Inside the trunk he heard Brognola kill the engine. He felt Hal shifting in the driver's seat, imagined him as he went through the ritual of double-checking weapons, getting ready to go EVA against an unknown enemy. His door slammed, sent a tremor through the car and Leo felt himself begin to sweat.
Hal drummed his knuckles on the trunk, the sound reverberating hollowly, and Leo grimaced, feeling like a mouse inside a kettle drum. He heard Brognola's footsteps gradually receding on the pavement, finally lost, and Turrin wrapped one hand around the tight rubber bands that held down the trunk lid.
He had been told to wait for contact while Brognola scouted the territory, waiting for the enemy to show himself.

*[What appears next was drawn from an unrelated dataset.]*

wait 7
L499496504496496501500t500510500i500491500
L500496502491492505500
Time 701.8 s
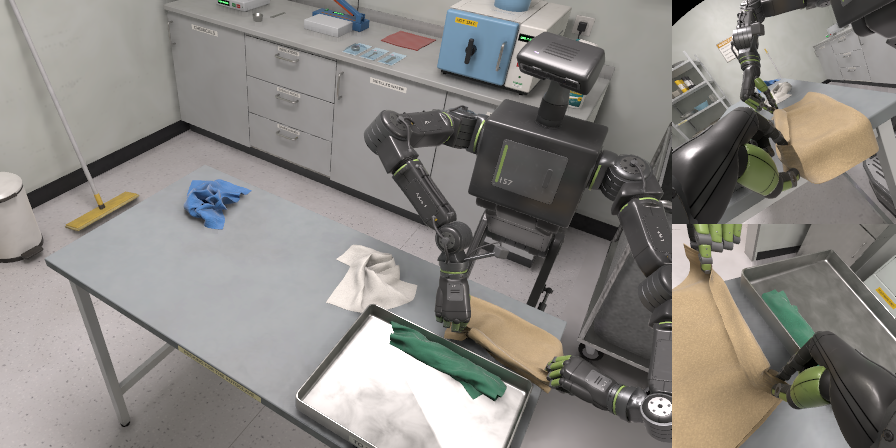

If Hal and Bolan were mistaken, if the hostiles were sincere about exchanging Helen and the kids for information, it would go no farther; Hal had lists of phony names and numbers that would have the bastards chasing their tails for a month. But if the others were correct in their assumption of an ambush, if the gunners opened up on Hal from who knows where, it would be Leo's job to spring the trap and cover Hal's retreat, while Bolan flanked the enemy and hit them where they lived.
It had all sounded fine on paper in Brognola's living room. But it was dark outside, and there were God knew how many hiding places in the cemetery, any shadow adequate for lurking snipers who could drop Hal in his tracks. Snipers who could riddle Leo as he tried to scramble from the trunk, all knees and elbows in the crucial instant when surprise evaporated.
Leo was a goddamned sitting duck and didn't like the feeling, but at least he wasn't out there in the open with the cross-hairs planted on his face already. He found the Uzi's safety catch and eased it off, prepared to come out firing and to make the most of his advantage while it lasted.